Waiel Awwad: A clash of global interests is playing out in Syria


Posted in | 16-10-2012 | 3712 viewed | Category: (Syria  Arab Spring  ) | comments:(3 )

 Tumult in Syria has been protracted and violent, apparently traversing a different trajectory from counterparts in Egypt and Tunisia. India-based Syrian journalist Waiel Awwad spoke with Sameer Arshad about why Syria\'s struggle has become so aggressive, the forces he identifies as being responsible - and the larger geo-political game he sees being played out in Syria:

It began as a call for democracy - since then, why has the Syrian uprising become so bitter?
Well, it started as part of the Arab Spring due to similar reasons elsewhere - social unrest, injustice, unemployment, inflation and the lack of freedom, besides concerns like the pro-American policies of dictators. The outcomes of revolutions in places like Egypt inspired Syrians to take to the streets. But the Syrian government was quick to respond to the social and political issues raised. However, since then, the likes of al Qaida have hijacked the protests, ironically with the tacit support of the West and some Arab states.

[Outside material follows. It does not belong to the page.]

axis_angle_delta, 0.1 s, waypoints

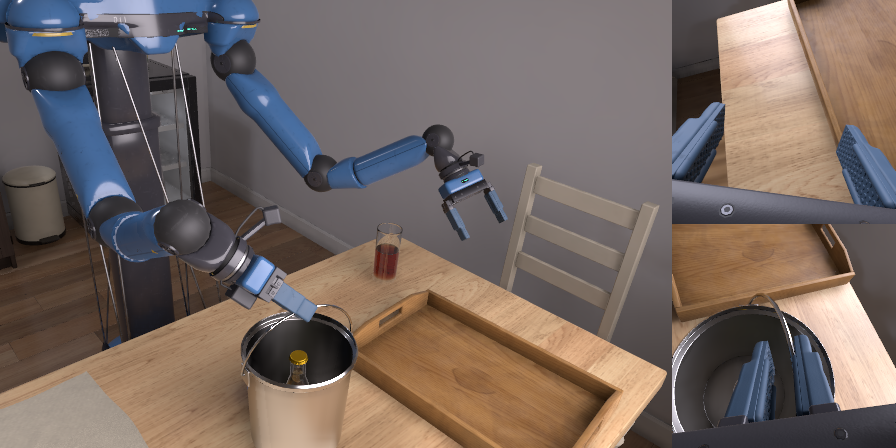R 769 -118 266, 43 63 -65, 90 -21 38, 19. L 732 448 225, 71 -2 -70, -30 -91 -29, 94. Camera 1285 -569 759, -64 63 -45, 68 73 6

Why do you think that has happened?
Syria is the last country in the resistance against American interests in the region. The bigger plot is to take on Iran. Disintegration is part of the policy - that is why Syrian demonstrators are being armed. Over 10,000 mercenaries of 20 nationalities have been sent to Syria\'s second largest city, Aleppo. The skirmishes along the Syria-Turkey border are likely to escalate as part of the ploy to open another front for the Syrian forces and divert their attention. The West is doing in Syria what it did in Afghanistan against the Soviets.

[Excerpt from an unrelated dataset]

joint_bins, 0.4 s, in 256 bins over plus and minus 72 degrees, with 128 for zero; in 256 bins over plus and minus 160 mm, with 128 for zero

But even if that is true, does this absolve the Syrian regime of its responsibilities towards its people?
The Syrian uprising was genuine to begin with, like most of the Arab Spring, but it has been complicated with the militarisation of the demonstrators. External support should be limited to help fair and transparent elections and let the ballot decide who is going to rule.

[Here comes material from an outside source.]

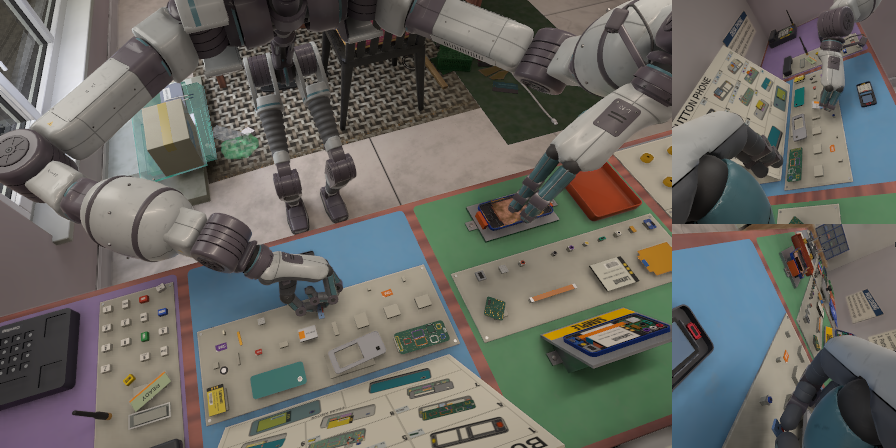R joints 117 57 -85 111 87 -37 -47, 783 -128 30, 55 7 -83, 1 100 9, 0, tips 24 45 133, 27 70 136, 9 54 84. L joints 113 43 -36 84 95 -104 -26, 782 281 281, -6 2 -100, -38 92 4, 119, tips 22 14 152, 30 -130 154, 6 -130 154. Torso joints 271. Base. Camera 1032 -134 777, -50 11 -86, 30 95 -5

You\'ve mentioned your view about the USA\'s larger strategic interests in seeing the end of the Syrian regime. Would you elaborate?
American policy in the region is oil and gas-centric. Barring Iran, they have control over hydrocarbons across the region. Now, huge gas reserves - 1,450 cubic million feet - have been discovered in the Mediterranean Sea. Around 70% of these are within Syrian shores and the rest are in Gaza, Israel, Lebanon and Cyprus. Such interests would be unable to control these reserves unless Syria is controlled. This is also part of the policy to isolate Russia which is supporting Syria.
Thus, a clash of global and regional interests is playing out in Syria. This is no more a domestic and regional issue - this is the start of another Cold War.
In such a tense situation, how do you view India\'s stance on Syria?
India has taken a steadfast position, seeking adherence to the UN charter of non-interference in Syria\'s internal affairs. It has supported Kofi Anan\'s UN mission and rightly called for an end to violence from all sides and dialogue as the way forward.